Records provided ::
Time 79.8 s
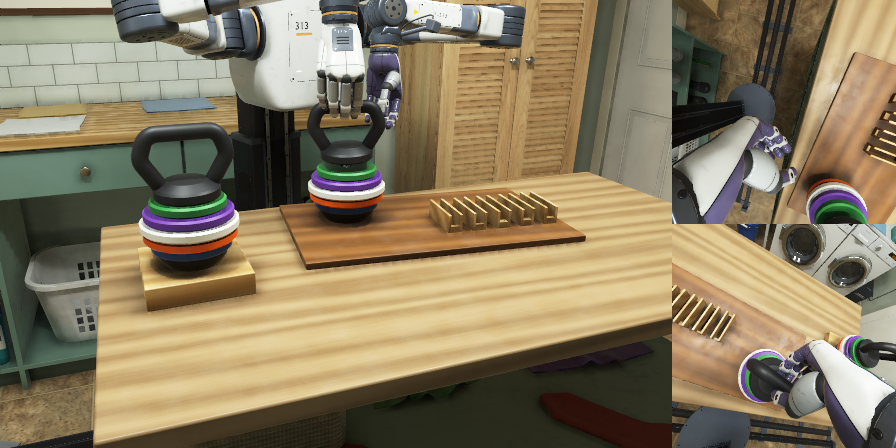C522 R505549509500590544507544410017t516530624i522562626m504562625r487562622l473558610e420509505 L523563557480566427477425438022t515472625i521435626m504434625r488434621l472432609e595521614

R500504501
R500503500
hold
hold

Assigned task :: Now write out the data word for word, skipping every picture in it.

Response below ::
Time 79.8 s
C522 R505549509500590544507544410017t516530624i522562626m504562625r487562622l473558610e420509505 L523563557480566427477425438022t515472625i521435626m504434625r488434621l472432609e595521614

R500504501
R500503500
hold
hold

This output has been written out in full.